Pub Date: Sept. 7th, 2019
ISBN: 978-1-08-659635-9
Publisher: Out Reach Books

A disgraced insurance salesman becomes the neighborhood spy in this comic novel.

When his 10-year-old nephew, Benny, is struck by a hit-and-run driver, Charlie Doyle immediately jumps into action. Unfortunately, Charlie is drunk and isn’t making the best decisions. When he gets Benny to the hospital, the boy has suffered substantial brain damage. Why didn’t Charlie just call an ambulance and let the professionals handle it? That’s what his neighbors begin to whisper about—and whether it was drunk Charlie who hit Benny in the first place. Following the accident, Charlie’s life begins to spiral out of control. He quits his job at an insurance agency, suspects that his wife may be cheating on him with his brother-in-law, and learns that his 18-year-old daughter, Velijah, was recently arrested for stealing booze from a liquor store.

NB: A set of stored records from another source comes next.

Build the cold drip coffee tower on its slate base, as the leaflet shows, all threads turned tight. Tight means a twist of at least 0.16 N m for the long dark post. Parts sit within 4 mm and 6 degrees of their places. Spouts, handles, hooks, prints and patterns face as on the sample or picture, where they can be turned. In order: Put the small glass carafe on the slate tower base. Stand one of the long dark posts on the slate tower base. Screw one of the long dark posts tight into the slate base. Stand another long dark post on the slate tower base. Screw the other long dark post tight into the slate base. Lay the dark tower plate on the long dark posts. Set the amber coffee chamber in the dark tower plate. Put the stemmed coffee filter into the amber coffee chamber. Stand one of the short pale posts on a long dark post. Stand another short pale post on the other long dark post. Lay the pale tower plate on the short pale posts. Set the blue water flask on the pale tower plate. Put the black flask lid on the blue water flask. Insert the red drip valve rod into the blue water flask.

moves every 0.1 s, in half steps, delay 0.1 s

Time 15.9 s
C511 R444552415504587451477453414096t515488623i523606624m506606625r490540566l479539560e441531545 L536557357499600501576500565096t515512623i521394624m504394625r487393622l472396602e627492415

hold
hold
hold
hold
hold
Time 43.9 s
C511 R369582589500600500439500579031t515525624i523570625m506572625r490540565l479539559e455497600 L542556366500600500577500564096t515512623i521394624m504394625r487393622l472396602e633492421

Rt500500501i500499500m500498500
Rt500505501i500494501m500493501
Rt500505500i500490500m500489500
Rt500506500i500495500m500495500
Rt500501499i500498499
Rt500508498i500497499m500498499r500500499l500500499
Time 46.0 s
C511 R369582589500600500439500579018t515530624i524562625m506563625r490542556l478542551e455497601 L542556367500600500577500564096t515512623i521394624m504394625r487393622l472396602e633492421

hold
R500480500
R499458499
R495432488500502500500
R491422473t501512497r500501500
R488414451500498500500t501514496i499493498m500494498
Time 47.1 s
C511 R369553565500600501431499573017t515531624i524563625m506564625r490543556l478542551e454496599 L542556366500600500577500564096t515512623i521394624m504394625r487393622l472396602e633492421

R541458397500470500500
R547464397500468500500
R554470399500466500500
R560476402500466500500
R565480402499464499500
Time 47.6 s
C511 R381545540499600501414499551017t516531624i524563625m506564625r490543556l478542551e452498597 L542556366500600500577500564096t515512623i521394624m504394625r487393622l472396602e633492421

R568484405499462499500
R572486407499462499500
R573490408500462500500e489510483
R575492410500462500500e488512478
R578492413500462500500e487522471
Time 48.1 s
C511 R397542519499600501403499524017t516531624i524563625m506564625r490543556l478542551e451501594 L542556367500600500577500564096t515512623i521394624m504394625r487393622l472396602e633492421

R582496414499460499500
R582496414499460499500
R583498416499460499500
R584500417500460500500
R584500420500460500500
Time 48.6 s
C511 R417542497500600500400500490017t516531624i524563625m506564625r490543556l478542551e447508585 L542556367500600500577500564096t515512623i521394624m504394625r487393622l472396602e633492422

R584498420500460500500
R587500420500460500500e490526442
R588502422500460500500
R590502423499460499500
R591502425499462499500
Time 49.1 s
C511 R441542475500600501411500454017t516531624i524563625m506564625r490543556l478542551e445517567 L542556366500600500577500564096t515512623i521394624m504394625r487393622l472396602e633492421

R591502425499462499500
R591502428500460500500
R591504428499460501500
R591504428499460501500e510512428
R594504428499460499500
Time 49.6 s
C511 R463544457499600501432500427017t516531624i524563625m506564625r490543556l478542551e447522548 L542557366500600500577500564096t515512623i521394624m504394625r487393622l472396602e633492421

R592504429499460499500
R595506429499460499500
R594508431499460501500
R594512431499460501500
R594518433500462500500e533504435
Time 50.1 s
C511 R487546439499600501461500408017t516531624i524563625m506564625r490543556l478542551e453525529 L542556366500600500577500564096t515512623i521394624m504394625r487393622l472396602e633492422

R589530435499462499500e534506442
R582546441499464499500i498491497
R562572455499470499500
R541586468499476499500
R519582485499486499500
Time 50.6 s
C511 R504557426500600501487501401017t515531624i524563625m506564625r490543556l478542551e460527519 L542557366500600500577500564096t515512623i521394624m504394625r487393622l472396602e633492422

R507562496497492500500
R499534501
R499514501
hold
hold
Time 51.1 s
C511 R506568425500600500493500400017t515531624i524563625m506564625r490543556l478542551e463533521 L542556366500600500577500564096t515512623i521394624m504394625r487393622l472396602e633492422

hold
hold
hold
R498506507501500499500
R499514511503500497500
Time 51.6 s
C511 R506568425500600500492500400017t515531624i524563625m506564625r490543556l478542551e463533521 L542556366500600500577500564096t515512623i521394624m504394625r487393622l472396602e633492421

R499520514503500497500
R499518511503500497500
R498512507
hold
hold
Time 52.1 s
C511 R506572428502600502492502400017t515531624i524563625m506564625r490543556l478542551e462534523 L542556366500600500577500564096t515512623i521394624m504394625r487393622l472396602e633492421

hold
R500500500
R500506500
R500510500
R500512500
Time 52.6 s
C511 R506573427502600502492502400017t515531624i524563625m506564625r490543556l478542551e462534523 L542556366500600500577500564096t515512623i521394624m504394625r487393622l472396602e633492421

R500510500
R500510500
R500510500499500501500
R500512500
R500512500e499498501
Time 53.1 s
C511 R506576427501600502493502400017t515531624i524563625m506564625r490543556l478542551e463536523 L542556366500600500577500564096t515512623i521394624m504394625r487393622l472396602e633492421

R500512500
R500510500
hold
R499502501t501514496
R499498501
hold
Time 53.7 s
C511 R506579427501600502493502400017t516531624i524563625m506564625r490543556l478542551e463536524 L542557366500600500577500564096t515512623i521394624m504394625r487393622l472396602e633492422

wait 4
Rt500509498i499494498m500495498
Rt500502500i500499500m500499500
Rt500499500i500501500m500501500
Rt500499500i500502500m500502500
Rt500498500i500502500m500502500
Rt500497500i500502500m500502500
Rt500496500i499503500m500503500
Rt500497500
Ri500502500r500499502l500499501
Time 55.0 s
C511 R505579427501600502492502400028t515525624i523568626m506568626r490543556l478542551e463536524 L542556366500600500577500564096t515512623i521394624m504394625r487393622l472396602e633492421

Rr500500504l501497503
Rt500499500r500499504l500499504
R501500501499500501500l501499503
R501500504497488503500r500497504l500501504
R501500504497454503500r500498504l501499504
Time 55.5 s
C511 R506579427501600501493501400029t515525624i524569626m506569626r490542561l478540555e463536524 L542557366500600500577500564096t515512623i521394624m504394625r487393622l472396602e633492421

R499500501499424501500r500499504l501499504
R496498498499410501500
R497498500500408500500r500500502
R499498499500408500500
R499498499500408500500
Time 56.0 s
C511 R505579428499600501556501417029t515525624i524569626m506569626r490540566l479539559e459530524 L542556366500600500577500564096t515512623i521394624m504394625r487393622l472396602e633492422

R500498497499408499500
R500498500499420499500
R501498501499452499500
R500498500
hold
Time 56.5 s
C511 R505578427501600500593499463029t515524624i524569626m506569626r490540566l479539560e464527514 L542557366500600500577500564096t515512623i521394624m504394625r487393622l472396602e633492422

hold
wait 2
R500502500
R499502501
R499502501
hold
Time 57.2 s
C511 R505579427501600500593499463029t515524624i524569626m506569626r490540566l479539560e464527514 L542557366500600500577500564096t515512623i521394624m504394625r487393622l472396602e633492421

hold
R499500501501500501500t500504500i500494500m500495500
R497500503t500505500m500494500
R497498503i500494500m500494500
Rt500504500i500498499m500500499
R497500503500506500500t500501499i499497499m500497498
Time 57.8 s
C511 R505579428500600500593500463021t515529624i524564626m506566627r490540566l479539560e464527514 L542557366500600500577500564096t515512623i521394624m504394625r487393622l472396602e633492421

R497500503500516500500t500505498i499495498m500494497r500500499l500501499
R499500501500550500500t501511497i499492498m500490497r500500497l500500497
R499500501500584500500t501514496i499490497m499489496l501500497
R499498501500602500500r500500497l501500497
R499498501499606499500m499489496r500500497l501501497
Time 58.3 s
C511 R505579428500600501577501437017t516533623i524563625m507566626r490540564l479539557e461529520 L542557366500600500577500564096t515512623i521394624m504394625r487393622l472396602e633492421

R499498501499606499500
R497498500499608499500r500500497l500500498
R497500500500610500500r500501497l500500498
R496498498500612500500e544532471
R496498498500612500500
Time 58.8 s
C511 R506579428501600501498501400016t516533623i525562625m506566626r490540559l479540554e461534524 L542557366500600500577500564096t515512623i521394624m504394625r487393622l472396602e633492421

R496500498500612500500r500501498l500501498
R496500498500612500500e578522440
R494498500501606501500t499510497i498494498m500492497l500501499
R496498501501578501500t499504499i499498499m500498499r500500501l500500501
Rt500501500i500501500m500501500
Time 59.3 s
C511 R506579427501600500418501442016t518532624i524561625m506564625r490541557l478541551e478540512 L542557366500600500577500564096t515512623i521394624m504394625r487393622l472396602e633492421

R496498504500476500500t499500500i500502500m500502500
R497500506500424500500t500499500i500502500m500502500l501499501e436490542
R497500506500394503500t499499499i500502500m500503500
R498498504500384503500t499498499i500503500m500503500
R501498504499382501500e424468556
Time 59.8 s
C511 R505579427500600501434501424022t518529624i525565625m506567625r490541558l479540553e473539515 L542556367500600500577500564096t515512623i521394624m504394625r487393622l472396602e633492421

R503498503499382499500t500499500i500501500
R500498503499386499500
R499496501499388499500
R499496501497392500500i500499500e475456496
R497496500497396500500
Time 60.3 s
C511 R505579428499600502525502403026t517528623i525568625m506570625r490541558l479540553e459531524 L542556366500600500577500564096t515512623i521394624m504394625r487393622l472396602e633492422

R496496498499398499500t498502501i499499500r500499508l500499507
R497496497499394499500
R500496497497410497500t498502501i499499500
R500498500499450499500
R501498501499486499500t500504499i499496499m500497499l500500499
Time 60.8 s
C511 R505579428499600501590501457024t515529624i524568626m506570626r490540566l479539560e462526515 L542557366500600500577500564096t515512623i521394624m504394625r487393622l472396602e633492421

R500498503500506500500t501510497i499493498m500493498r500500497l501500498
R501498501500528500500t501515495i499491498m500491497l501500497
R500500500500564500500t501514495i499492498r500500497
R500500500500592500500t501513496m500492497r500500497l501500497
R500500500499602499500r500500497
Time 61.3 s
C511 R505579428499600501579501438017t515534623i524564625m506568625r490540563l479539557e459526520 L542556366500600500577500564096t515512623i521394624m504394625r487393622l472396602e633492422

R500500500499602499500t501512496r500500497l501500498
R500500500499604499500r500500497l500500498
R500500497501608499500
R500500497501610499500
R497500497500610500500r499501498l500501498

Then a sinkhole opens up and ruins Thanksgiving dinner. Charlie gets a job with a different insurance company—a lot of other sinkholes have opened up in the neighborhood—but his mission is actually to prevent people from collecting on their policies. When Charlie embarks on this unethical scheme with his new neighbor, blackmailer Effie Malfeezian, he also hopes to discover who exactly hit Benny. If he can figure out who did it, he may be able to clear his name and fix his family—and maybe even forgive himself. Smith’s (Scabland, 2017) prose walks the fine line between realism and slight absurdity, fashioning intriguingly odd scenarios. “What I’d like you to do, as a Secret Insurance Agent, is watch people,” explains Tammy Williams, Charlie’s handler. “Gather information. Even on people we’ve already paid out claims to on other matters. I want to know where our money is going. And where it’s not going.” The novel ends up in some unexpected (and slightly unbelievable) places, but the author constructs his world with enough logic and detail that readers will be happy to accompany him into the extraordinary. The result is a dark satire of suburban life reminiscent at times of Tom Perrota and A.M. Holmes.

A humorous and compelling domestic tale about a man pushed to the edge.